Epithelial cell turnover is increased in chronic gastritis with or without IM, and in gastric carcinoma. The lower PCNA LI observed in chronic gastritis with IM corresponds to the lower S phase ratio determined by Tv image analysis. Cell proliferation decreases after successful H. pylori eradication. Both methods proved to be reliable for the determination of epithelial cell proliferation.

摘要

背景

[已修正] 据报道,幽门螺杆菌(H. pylori)相关性慢性胃炎中上皮细胞增殖活性既无变化也有增加。幽门螺杆菌根除后增殖率下降,但这种变化是否依赖于根除成功,结果存在争议。我们通过增殖细胞核抗原(PCNA)的表达和电视图像细胞术,比较了慢性胃炎伴或不伴肠化生(IM)及胃癌中幽门螺杆菌阳性和阴性胃上皮活检组织的细胞增殖活性,并评估了幽门螺杆菌根除对胃上皮细胞增殖率的影响。

方法

在常规内镜检查时,从70例患者(42例男性,28例女性,平均年龄58±15岁)获取刷取涂片和胃窦活检组织。根据组织学将患者分为四组:正常上皮(n = 10)、无IM的慢性胃炎(n = 24)、有IM的慢性胃炎(n = 20)和胃癌(n = 16)。33例患者幽门螺杆菌阳性,24例患者的根除情况得到控制。通过使用PCNA标记指数(LI)的免疫组织化学和评估每个细胞核的12个形态和光密度参数以及每个涂片的另外6个参数的电视图像细胞术来测量细胞增殖。

结果

PCNA LI、DNA指数和S + G2比率在慢性胃炎中均高于正常上皮,在癌中进一步升高。
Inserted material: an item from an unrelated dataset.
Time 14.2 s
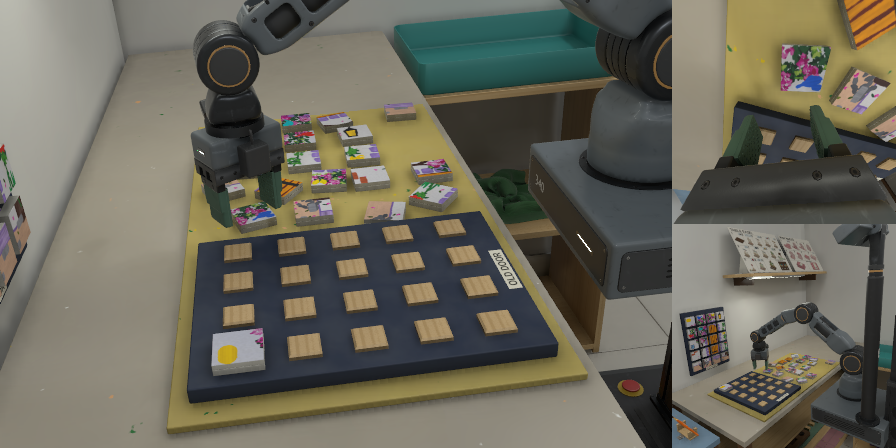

在有IM的慢性胃炎中观察到的较低PCNA LI与电视图像分析确定的较低S期比率相对应。在幽门螺杆菌阳性病例中,根除前增殖活性为69.3±13.05%,成功根除治疗后降至55.8±23.31%。当将免疫组织化学与电视图像细胞术进行比较时,PCNA LI分别与GL期(r = -0.415)和S期(r = 0.385)的细胞百分比、综合光密度平均值(r = 0.598)、最大密度(r' = 0.608)、表面积(r = 0.670)、层数(r = 0.638)、最小直径(r = 0.619)、最大直径(r = 0.730)和周长(r = 0.501)显著相关(p < 0.05)。

结论

伴或不伴IM的慢性胃炎以及胃癌中上皮细胞更新增加。在有IM的慢性胃炎中观察到的较低PCNA LI与电视图像分析确定的较低S期比率相对应。幽门螺杆菌成功根除后细胞增殖减少。两种方法都被证明对上皮细胞增殖的测定是可靠的。